Bivalent 6-month Study Design and Results; In this randomized, multicenter, Phase III, observer-blind, active-controlled trial in Japan, fully-immunized (3‒5 doses of mRNA vaccine) adults were randomized 1:1 to receive a booster dose of ARCT 2301 or Comirnaty Original/BA.4-5. The primary objective was to demonstrate non-inferiority of the immunogenicity of ARCT-2301 vs. Comirnaty Original/BA.4-5 at Day 29 as neutralizing antibody GMT and seroresponse rates (SRR) against Omicron BA.4-5. Key secondary outcomes included titers of neutralizing antibodies against Wuhan-Hu-1 and Omicron XBB.1.5.
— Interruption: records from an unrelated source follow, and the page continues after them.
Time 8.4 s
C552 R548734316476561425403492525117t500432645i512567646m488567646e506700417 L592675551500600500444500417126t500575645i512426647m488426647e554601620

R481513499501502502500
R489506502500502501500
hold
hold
Between September and November 2023, 930 men and women (19‒80 years) with at least three prior mRNA COVID-19 vaccinations were enrolled at nine medical centers in Japan and administered ARCT 2301 (n = 465) or Comirnaty Original/BA.4-5 (n = 465) boosters. At Day 29 ARCT 2301 (n = 398) induced superior neutralizing antibody responses vs. Comirnaty (n = 405) against Omicron BA.4-5 (GMT ratio 1•49 [95% CI: 1.26–1.76], SRR difference 7.2% [95% CI: 0.6–13.7]), and against Wuhan-Hu-1 (GMT ratio 1.45 [1.28–1.63], SRR difference 12.5% [5.9–19.0]). The difference persisted through six months with GMT ratios of 2.17 (95% CI: 1.75-2.69) and 1.98 (95% CI: 1.69-2.31), respectively. Antibody responses against Omicron XBB.1.5 were also higher after ARCT 2301 vs. Comirnaty (GMT ratio 1.63 [1.36–1.94], SRR difference 16.7% [10.1–23.2]).

About sa-mRNA
mRNA vaccines help protect against infectious diseases by providing a blueprint for cells in the body to make a protein to help our immune systems recognize and fight the disease. Unlike standard mRNA vaccines, self-amplifying mRNA vaccines instruct the body to make more mRNA and protein to boost the immune response.